We'll see @_ below when we discuss Perl functions—called subroutines. It is, simply, an array which exists implicitly in every subroutine and holds the arguments passed to the subroutine. Because it's an array, you can access its elements with the usual array syntax:
$_[0]
is its first element, and so on. These elements are not to be confused with the variable we discussed before, $_, which has a totally different meaning. This stackoverflow post has a nice discussion about @_. You can read about all Perl special variables in the the official docs.

Example with Hashes: Combine Rows with Same First Field in a File

Let's say we have a file of the form:
a	1
a	2
b	3
c	4
d	5
b	6
a	7
e	8
and we want to get this in the form:
e	8
c	4
a	1,2,7
b	3,6
d	5
Here's a script to do that with hashes on input piped in from std:in:
#!/usr/bin/env perl

use Data::Dumper; 
use strict; 

my %h=();

while (<STDIN>)
{
	chomp($_); 
	my @a=split; 

	if ( not $h{$a[0]} ) 
	{ 
		$h{$a[0]} = $a[1]; 
	} 
	else 
	{ 
		$h{$a[0]} = $h{$a[0]}.",".$a[1]; 
	}
}

foreach my $key ( keys %h ) 
{
	print $key,"\t",$h{$key},"\n"
}

# print Dumper \%h
This script loops over std:in. It gets the first field of the input and makes an entry in the hash, h, if it does not exist:
field 1 --> field 2
If the key already exists in the hash table, it concatenates the second field onto the current value with a comma.

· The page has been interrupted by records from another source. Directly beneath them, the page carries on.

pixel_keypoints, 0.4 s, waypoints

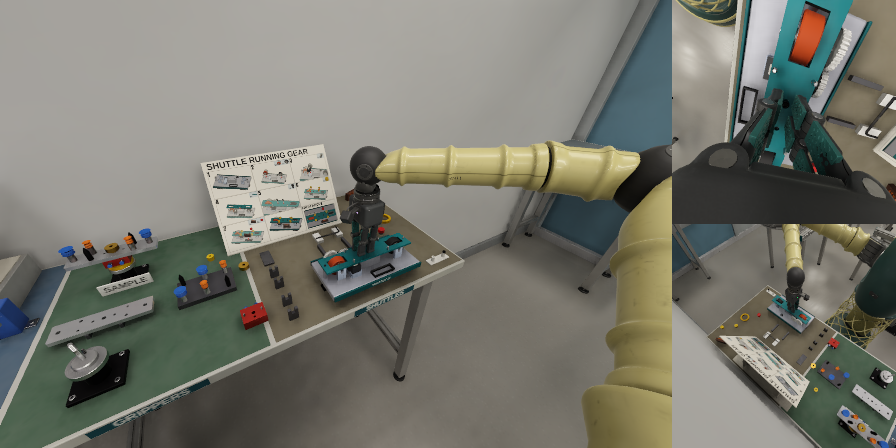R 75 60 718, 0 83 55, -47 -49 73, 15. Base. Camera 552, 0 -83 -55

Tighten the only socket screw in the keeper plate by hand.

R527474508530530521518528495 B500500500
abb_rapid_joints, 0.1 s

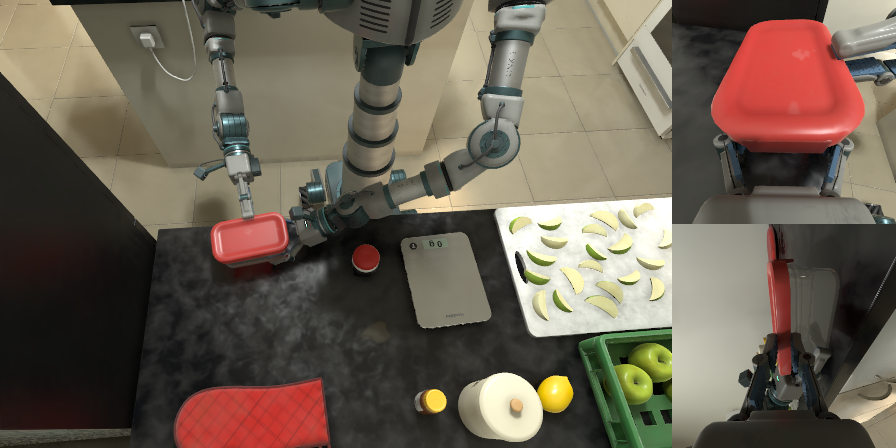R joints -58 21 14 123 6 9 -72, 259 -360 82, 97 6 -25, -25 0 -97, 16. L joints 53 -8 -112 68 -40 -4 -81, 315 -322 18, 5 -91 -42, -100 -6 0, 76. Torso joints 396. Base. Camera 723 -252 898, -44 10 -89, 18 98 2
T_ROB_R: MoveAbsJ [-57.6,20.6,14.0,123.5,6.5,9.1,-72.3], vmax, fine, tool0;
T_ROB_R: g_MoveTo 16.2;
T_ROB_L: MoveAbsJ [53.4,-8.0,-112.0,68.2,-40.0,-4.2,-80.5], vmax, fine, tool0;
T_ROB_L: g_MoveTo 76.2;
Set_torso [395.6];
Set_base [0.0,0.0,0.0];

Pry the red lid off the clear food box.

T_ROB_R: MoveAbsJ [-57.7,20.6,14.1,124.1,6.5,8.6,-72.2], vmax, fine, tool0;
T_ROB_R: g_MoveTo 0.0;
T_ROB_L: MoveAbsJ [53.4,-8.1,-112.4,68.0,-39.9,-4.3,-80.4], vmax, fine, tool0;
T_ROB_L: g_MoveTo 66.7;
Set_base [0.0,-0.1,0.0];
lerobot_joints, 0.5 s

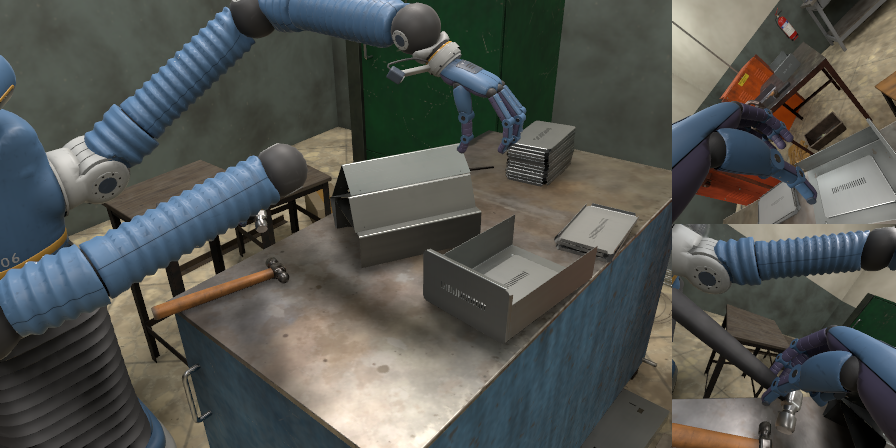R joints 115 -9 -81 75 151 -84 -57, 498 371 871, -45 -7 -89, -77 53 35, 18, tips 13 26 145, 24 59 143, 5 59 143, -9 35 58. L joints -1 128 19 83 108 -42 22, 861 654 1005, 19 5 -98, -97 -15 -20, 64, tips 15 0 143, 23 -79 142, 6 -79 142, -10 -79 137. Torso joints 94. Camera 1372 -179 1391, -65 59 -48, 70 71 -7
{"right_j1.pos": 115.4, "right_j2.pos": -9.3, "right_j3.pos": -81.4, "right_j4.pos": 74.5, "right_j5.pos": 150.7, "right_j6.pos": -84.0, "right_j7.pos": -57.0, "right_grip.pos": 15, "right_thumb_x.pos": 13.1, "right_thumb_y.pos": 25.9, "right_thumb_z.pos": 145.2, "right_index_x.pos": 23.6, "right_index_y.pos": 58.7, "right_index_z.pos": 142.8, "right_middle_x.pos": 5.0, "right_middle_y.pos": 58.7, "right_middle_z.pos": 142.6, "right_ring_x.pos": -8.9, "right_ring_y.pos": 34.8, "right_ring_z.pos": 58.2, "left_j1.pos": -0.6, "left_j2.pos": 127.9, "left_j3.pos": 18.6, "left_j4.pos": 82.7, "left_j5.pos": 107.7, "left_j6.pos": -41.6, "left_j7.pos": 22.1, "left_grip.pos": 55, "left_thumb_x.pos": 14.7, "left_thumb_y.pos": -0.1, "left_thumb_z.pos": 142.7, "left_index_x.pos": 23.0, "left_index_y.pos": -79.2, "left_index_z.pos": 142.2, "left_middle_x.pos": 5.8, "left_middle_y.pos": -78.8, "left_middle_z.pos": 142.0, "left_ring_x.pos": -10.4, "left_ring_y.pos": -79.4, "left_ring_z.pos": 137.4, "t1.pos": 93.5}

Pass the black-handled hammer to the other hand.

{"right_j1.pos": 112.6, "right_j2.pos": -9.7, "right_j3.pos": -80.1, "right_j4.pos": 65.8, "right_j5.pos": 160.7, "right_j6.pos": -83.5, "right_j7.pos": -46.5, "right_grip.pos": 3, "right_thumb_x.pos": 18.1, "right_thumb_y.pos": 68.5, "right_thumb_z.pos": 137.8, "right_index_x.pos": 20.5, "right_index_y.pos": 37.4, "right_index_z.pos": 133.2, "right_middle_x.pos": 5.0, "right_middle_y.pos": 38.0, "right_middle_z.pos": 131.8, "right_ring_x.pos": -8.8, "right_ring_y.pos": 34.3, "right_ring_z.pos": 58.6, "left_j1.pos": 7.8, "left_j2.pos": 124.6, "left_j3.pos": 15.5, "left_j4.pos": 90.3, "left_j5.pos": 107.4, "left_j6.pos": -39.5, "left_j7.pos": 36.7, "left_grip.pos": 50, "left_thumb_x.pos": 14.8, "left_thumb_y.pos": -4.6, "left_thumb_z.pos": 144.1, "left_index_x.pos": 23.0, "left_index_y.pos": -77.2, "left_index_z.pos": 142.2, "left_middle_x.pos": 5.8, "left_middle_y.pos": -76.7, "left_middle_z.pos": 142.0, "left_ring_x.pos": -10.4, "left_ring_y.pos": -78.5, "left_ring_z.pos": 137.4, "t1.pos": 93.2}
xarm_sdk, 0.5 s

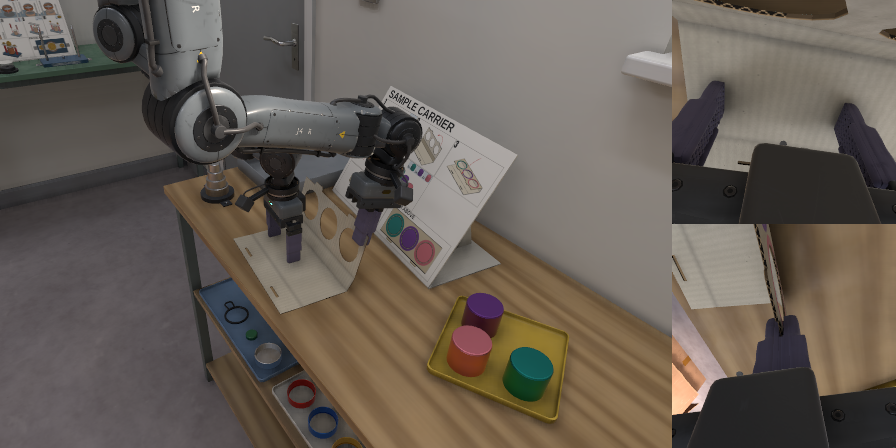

Command Line Perl and Regex

I'm borrowing this section from An Introduction to Unix. You can make Perl run on the command line and execute code line by line using the flags -ne:
cat file.txt | perl -ne '{ some code }'
This makes Perl behave just like awk—and it obeys some of the same conventions, such as using the BEGIN and END keywords. You can read more about Perl's command line options here and in even gorier detail here, but let's see how to use it. Suppose you have a text file and you want to format it as an HTML table:
$ cat test_table.txt
x	y	z
1	2	3
a	b	c
Doing this by hand would be pure torture. Let's do it with a one-liner on the command line:

cat test_table.txt | perl -ne 'BEGIN{print "<table border=\"1\">\n";}{chomp($_); my @line=split("\t",$_); print "<tr>"; foreach my $elt (@line) { print "<td>$elt</td>"; } print "</tr>\n";}END{print "</table>\n";}'i

Expanding this for readability:
$ cat test_table.txt | perl -ne 'BEGIN{print "<table border=\"1\">\n";}{
	chomp($_); 
	my @line=split("\t",$_); 
	print "<tr>"; 
	foreach my $elt (@line) { print "<td>$elt</td>"; } 
	print "</tr>\n";
  }END{print "</table>\n";}'
<table border="1">
<tr><td>x</td><td>y</td><td>z</td></tr>
<tr><td>1</td><td>2</td><td>3</td></tr>
<tr><td>a</td><td>b</td><td>c</td></tr>
</table>
All we're doing here is embedding each line in a table row (tr) tag, and each field in a table data (td) tag, plus printing table tags at the beginning and end of the file.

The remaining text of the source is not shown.